A new AI video model from China is drawing both attention and criticism. Sand AI, a rising startup, has launched Magi-1, a powerful video-generation tool that combines massive technical capability with strict content moderation—particularly around politically sensitive topics.
Praised by AI pioneers like Kai-Fu Lee, Magi-1 can generate lifelike AI video content by predicting sequences of video frames using a massive 24-billion parameter model. The result? Footage that’s smooth, physics-aware, and surprisingly controllable—especially for an openly licensed tool. But while the tech shines, access to it comes with strings attached.
Magi-1 requires serious hardware—between four and eight Nvidia H100 GPUs—to run properly, which means most people rely on Sand AI’s hosted platform to test it. There, users can upload a prompt image to kickstart video generation. But not every image is welcome.
Tests reveal that the AI video tool refuses images linked to Chinese political taboos. Uploads of Xi Jinping, Tank Man, Tiananmen Square, or Taiwan’s flag result in errors. Even renaming files doesn’t get around the filters. These restrictions appear to be hardcoded at the image detection level, making them difficult to bypass.
Sand AI isn’t the only player applying such limits. Competitor Hailuo AI, part of Shanghai’s MiniMax, also blocks images of Chinese leadership. Still, Magi-1’s moderation appears especially aggressive—Tiananmen Square, for example, is allowed on Hailuo’s platform but not on Sand AI’s.

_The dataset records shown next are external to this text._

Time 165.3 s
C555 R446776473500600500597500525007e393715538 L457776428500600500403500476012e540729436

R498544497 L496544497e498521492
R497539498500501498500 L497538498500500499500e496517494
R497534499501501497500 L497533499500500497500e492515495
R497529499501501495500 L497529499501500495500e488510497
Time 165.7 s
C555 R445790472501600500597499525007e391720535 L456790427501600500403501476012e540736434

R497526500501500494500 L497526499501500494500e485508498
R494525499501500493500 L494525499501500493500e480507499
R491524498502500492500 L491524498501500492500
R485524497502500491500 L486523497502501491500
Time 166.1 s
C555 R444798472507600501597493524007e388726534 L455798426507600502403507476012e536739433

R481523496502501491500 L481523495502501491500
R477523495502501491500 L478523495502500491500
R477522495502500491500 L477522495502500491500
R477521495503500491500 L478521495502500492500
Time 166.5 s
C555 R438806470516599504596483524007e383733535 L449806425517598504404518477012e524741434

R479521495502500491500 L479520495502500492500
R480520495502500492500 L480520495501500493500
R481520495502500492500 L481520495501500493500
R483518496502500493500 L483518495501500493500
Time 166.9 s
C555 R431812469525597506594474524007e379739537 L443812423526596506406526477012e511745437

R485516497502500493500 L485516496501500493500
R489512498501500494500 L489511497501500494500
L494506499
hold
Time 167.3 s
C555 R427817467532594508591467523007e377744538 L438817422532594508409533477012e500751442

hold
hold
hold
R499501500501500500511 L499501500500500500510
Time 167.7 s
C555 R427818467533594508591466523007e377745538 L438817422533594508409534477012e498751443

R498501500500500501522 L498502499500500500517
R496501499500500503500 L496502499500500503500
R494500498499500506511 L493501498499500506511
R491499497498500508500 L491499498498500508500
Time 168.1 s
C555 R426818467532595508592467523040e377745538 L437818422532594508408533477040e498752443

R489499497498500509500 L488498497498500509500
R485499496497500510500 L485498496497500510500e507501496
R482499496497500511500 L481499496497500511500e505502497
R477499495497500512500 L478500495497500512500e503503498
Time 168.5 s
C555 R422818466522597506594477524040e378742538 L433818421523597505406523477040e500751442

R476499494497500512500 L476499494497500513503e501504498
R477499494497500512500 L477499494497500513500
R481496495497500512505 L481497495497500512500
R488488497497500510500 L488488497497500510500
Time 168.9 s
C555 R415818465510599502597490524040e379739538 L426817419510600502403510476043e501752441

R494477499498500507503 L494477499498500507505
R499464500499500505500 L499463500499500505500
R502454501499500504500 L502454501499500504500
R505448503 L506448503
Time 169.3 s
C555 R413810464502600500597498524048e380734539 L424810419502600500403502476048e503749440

This filtering reflects broader realities in China’s AI video sector. Under a 2023 law, AI models are barred from generating anything that might “harm national unity or social harmony.” As a result, startups are implementing prompt-level moderation or fine-tuning their models to comply.
Interestingly, while political images are tightly controlled, Sand AI’s platform seems more relaxed about adult content. A recent investigation by 404 Media found several Chinese AI video tools lacking safeguards against misuse, including deepfake-style nude image generation—raising further ethical concerns.
So while Sand AI’s Magi-1 might rival top commercial products with its open-source edge, it also highlights the invisible lines developers can’t cross. In the world of Chinese AI video, innovation and regulation remain tightly intertwined.